La Catalogne tient des élections à fort parfum référendaire ce dimanche. Le camp indépendantiste l’a promis: s’il obtient la majorité à la Generalitat – le Parlement catalan –, la région rebelle sera souveraine dans les 18 prochains mois. Métro a analysé la situation avec trois observateurs.
Il faut sauver le soldat Espagne
Madrid le claironne haut et fort: toute velléité d’indépendance de la Catalogne se heurtera à la Constitution espagnole, qui «a pour fondement l’unicité de la nation» et qui doit préserver le pays contre toute atteinte à sa «souveraineté».

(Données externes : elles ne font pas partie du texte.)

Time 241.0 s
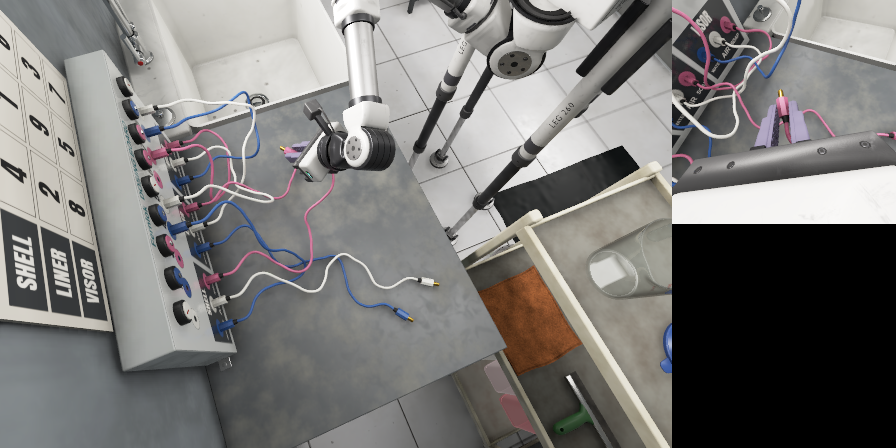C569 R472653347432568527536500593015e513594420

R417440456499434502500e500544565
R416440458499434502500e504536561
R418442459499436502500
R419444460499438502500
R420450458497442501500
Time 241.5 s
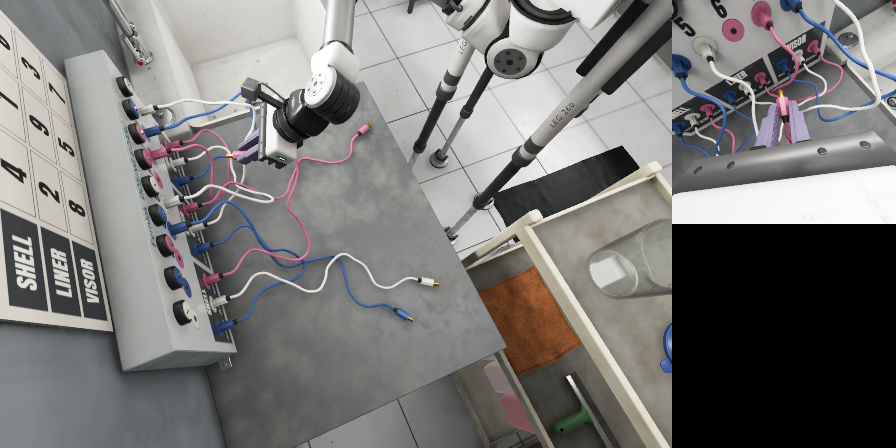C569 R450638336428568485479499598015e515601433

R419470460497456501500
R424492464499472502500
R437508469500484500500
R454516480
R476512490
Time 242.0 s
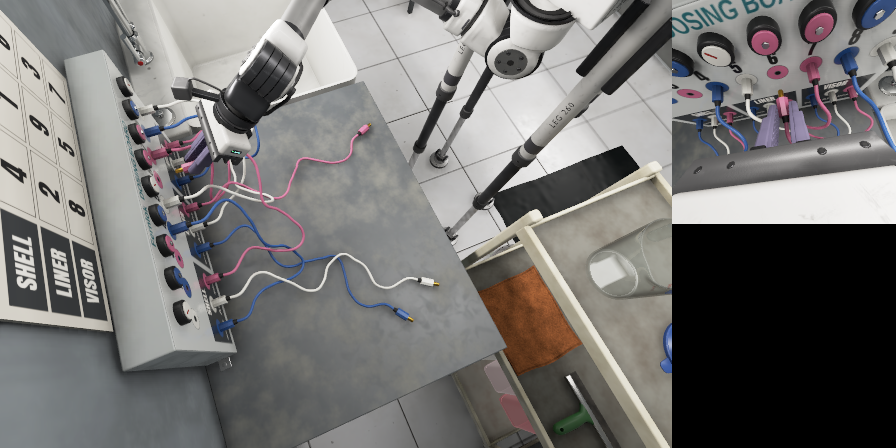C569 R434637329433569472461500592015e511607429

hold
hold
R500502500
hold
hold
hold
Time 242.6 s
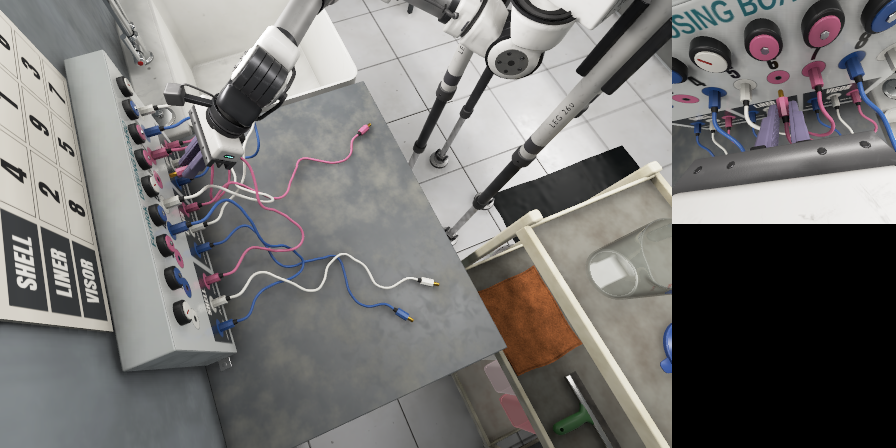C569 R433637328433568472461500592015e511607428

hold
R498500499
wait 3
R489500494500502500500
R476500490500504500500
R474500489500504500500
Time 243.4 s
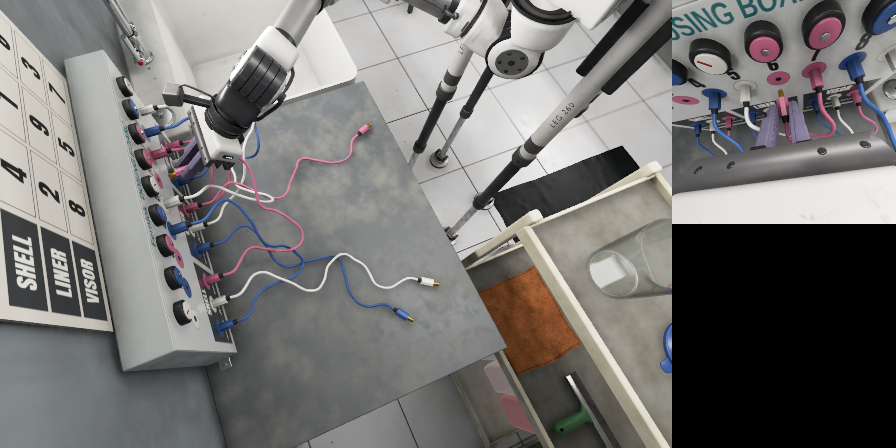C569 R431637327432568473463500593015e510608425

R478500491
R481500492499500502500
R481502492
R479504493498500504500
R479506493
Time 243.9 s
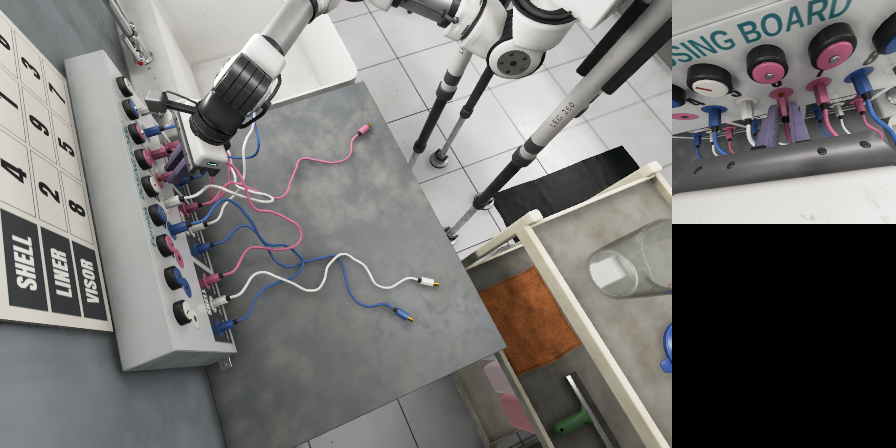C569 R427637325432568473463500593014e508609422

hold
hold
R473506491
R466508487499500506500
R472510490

Mais un récent sondage publié par El País indique qu’une majorité de Catalans sont favorables à l’indépendance de leur région, qui possède une histoire, une culture et une langue qui lui est propre. Que se passera-t-il au lendemain d’une éventuelle victoire du «oui» dimanche?

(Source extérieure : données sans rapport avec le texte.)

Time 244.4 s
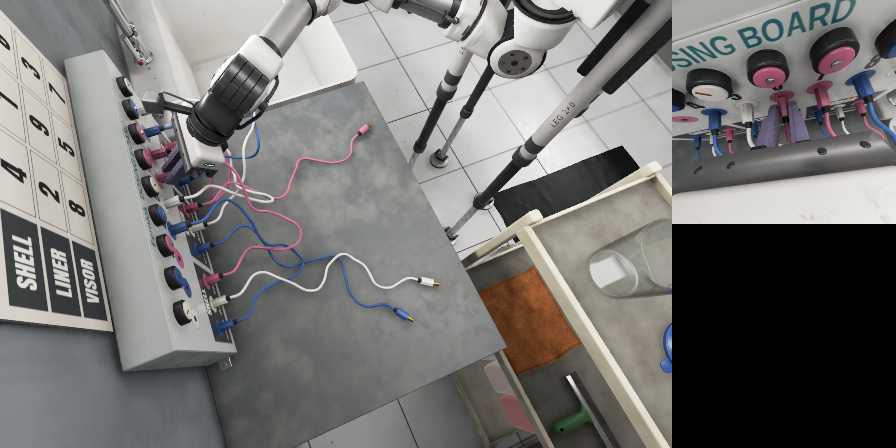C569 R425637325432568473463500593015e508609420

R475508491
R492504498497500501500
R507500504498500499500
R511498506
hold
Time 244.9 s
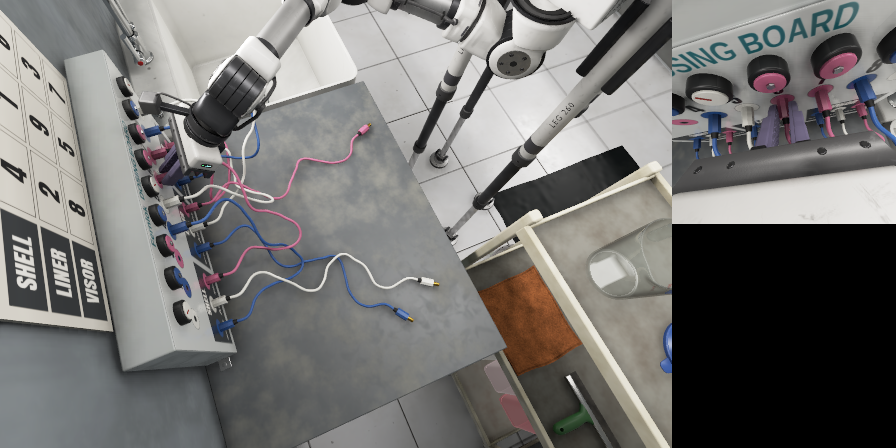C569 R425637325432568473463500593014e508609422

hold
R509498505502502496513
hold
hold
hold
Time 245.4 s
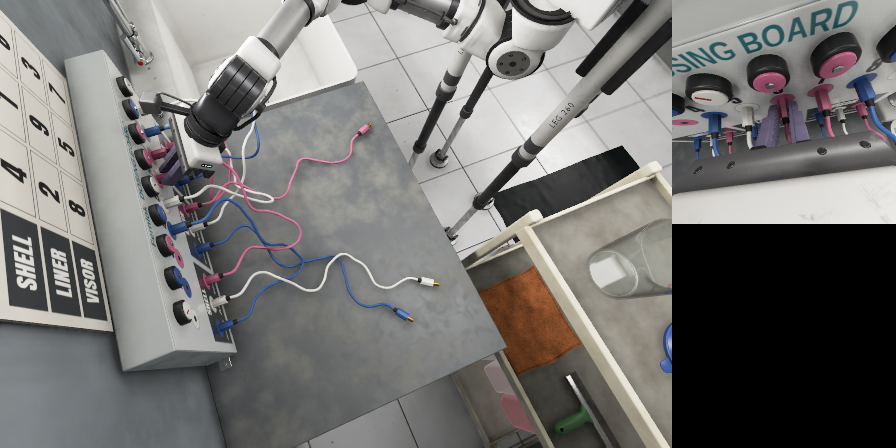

Agustí Nicolau-Coll, vice-président du Cercle culturel catalan de Montréal, envisage divers scénarios.
«L’Espagne aimerait déployer l’armée en Catalogne: c’est même une envie viscérale chez elle. Mais elle est liée par ses obligations européennes, donc elle ne peut pas le faire. Madrid pourrait cependant suspendre l’autonomie de la Catalogne en dissolvant son Parlement.»
«La séparation des pouvoirs est une fiction en Espagne: le Conseil constitutionnel – qui est l’équivalent de la Cour suprême du Canada – et le pouvoir entretiennent une relation incestueuse.» –Agusti Nicolau-Coll, vice-président du Cercle culturel de la Catalogne du Québec, qui rappelle qu’en 2010 le Conseil constitutionnel a invalidé plusieurs décrets majeurs contenus dans la réforme du statut d’autonomie de la Catalogne, notamment ceux concernant la préséance du catalan en Catalogne, qui avait été adoptée par le Parlement et par le peuple quatre années auparavant.
Un «oui» pour avoir plus de poids
Les plus récents sondages donnent une mince majorité au camp indépendantiste. Mais tous les Catalans ne votent pas nécessairement pour faire l’indépendance, croit Marc Sanjaume, postdoctorant à la Chaire de recherche du Canada en études québécoises et canadiennes, et spécialiste du sécessionnisme catalan.
«Il y a des souverainistes stratégiques qui voteront “oui” afin d’obliger l’Espagne à se réformer ou pour donner un meilleur rapport de force à la Catalogne dans ses négociations avec Madrid en vue d’obtenir une plus grande autonomie. Il faut se rappeler que des élections générales auront lieu en Espagne le 20 décembre prochain.
«Il y a un consensus en Catalogne à propos d’une chose, c’est que l’Espagne a besoin de changer. Les partisans du “oui” comme du “non” estiment que la région, qui représente 20% du PIB espagnol, donne trop d’argent à Madrid. Même le parti catalan qui défend avec le plus d’acharnement l’unité espagnole croit que Barcelone ne reçoit pas sa juste part dans ce système de péréquation.»
«Même si tous les Catalans s’entendent sur la nécessité de réformer l’Espagne, peu de gens ont espoir de voir le gouvernement espagnol renégocier l’autonomie de la Catalogne avec le gouvernement de la Generalitat.» –Marc Sanjaume, postdoctorant associé au Centre de recherche du Canada en études québécoises et canadiennes, rappelant que Madrid a toujours opposé une fin de non-recevoir à tout projet indépendantiste porté par le gouvernement catalan
Inclusif et non partisan
Le nationalisme catalan se distingue par son caractère très inclusif, selon Alexandre Leduc, candidat de Québec solidaire qui s’est rendu en Catalogne pour observer le déroulement des élections.
«Il y a moins de tensions que ce qu’on a déjà connu au Québec. Les gens issus de la nation catalane et la portion hispanique de la population se côtoient facilement, explique M. Leduc. On trouve même ici une grande association d’hispanophones en faveur de l’indépendance (Súmate, littéralement «joins-toi»). Comme si un groupe d’anglophones avait fait campagne pour le Oui en 1995.»
«C’est du nationalisme civique», précise-t-il, rappelant que la Catalogne est une terre d’immigration où les différentes communautés s’intègrent rapidement grâce entre autres à l’éducation catalane obligatoire pour tous.
D’ailleurs, la démarche non partisane des Catalans devrait inspirer les indépendantistes québécois, croit M. Leduc. «En plus d’avoir formé une coalition de partis souverainistes, les Catalans ont mobilisé autour du projet une quantité impressionnante de groupes de la société civile, de personnalités, etc. Ce n’est pas la campagne d’un seul parti. On fait beaucoup plus avancer la question nationale de cette manière.»